Jacqui’s work began and she worked hard all the 23 years that she served Caerau on the council, however, my time politicking was coming to an end. In 1989 there was that leadership race, the choice was between  Paddy Ashdown and Alan Beith, I supported Beith (though my preference would have been the late David Penhaligon that charismatic Cornishman whose death was tragic). Ashdown won, and I resigned from the party as I had no time for him. However, it would not have mattered as I moved to the US in 1990 and the 1990s was another world. I heard about her hard work on the council standing up for Caerau, strong on issues concerning social services and education, contributing much, criticising when it needed to.


I did meet her again until 2004 when I saw her at Farmfoods in Ely on the site of the old Ely hospital, she asked if I wanted to stand for Lib Dems in Ely in the 2004 local elections, I initially resisted it, I was not politically active, and that time possibly might return to the US (which I did in 2005), and did not want to stand as a “paper” candidate. Against my better judgement I did, there was no real support from Lib Dems, and in Ely, there were a lot of candidates standing against Russell Goodway, and I said they should not have 3Lib Dems standing, because it would split the vote, which it did, my vote was far higher than the other 2 LibDems who were not from Ely. To this day I believe if I had not stood Russell may have lost his seat to Charlie Gale who was only 40 seats behind him. That was the end of that. The Lib Dems won the election and formed a minority administration. Jacqui became the first Liberal Democratic  Lord Mayor and the first Liberal Lord Mayor since the early 20th Century.

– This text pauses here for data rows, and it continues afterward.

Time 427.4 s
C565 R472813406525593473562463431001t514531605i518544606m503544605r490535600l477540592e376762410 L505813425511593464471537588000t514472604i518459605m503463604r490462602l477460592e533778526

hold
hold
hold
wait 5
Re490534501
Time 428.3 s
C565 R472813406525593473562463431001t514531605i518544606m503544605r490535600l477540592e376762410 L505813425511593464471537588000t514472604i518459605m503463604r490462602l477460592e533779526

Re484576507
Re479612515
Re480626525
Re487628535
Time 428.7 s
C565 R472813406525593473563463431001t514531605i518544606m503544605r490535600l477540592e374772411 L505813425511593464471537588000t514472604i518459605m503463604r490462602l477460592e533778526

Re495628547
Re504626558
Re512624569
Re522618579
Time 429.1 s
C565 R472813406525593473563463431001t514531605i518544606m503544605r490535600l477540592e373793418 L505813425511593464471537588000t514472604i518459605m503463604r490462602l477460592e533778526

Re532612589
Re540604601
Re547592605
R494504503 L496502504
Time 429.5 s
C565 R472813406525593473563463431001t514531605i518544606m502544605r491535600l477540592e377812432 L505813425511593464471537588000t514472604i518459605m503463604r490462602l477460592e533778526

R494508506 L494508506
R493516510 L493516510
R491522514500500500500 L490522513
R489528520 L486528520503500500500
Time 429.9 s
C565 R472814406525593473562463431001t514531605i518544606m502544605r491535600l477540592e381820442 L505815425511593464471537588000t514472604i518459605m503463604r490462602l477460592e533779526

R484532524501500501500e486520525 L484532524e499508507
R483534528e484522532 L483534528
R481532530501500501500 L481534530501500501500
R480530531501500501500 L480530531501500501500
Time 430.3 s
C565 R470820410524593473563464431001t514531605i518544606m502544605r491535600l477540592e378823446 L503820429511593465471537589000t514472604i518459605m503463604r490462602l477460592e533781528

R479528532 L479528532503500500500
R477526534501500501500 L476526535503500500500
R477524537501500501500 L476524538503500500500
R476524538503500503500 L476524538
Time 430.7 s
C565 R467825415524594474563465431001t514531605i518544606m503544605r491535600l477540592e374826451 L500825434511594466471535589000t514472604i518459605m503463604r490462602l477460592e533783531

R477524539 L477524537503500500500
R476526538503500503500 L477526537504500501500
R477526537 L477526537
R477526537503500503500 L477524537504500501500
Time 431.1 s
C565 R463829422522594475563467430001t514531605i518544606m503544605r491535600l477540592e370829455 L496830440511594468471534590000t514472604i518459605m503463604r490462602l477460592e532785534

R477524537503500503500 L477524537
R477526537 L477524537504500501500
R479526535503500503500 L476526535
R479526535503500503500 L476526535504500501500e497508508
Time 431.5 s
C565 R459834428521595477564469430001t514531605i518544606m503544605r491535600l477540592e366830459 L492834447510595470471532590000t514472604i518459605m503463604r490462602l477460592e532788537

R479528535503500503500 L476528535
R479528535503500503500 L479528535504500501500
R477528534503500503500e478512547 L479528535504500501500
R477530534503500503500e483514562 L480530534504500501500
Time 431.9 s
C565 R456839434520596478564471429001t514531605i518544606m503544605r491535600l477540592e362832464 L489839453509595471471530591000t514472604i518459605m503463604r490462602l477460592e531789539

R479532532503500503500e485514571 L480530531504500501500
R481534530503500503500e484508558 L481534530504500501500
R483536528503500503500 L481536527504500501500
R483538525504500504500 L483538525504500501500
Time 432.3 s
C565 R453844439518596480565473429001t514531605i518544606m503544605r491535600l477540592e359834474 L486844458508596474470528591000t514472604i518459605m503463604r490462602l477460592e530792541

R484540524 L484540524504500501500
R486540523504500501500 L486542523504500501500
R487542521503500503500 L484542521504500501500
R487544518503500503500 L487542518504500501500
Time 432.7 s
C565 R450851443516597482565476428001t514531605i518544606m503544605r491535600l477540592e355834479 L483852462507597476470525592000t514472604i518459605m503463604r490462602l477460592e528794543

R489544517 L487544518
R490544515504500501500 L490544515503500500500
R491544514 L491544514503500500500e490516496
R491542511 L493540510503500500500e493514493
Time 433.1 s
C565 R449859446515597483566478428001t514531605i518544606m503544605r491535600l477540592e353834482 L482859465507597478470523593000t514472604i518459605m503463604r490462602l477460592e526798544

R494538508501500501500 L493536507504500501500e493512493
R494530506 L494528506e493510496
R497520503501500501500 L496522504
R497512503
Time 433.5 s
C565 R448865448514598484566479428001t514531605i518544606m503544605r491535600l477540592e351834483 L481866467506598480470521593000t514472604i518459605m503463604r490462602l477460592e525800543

She did sterling work one piece of controversy was her refusal to host the Evangelical preacher, Luis Palau because of his views on Gays, which to be fair is traditional, but wrong, she got a flack over that, but it was the right call.


She continued as a councillor on the backbenches continuing her hard work. She and Roger Burley’s loss came as a shock but not a surprise. As she pointed out that the coalition with the Tories was very unpopular and cost not only her seat but cost the Lib Dems Cardiff. However, even though the was out of the office she still worked tirelessly for the community she loved.


Her successor Cllr Peter Bradbury has followed her hard-working example and is more Liberal is work ethic than he would care to admit, long may he reign.


It's true, Jacqui could be a prickly character and you might use that rather tiresome cliche “like marmite, you either you liked or not” yes, she was a pain, but that was a part of her that got things done, and yes she did not suffer fools gladly.


Yes, Jacqui, we’ll miss you!


REST IN PEACE! BECAUSE GOD WON’T GET ANY, BECAUSE SHE WILL BOSS HIM ABOUT!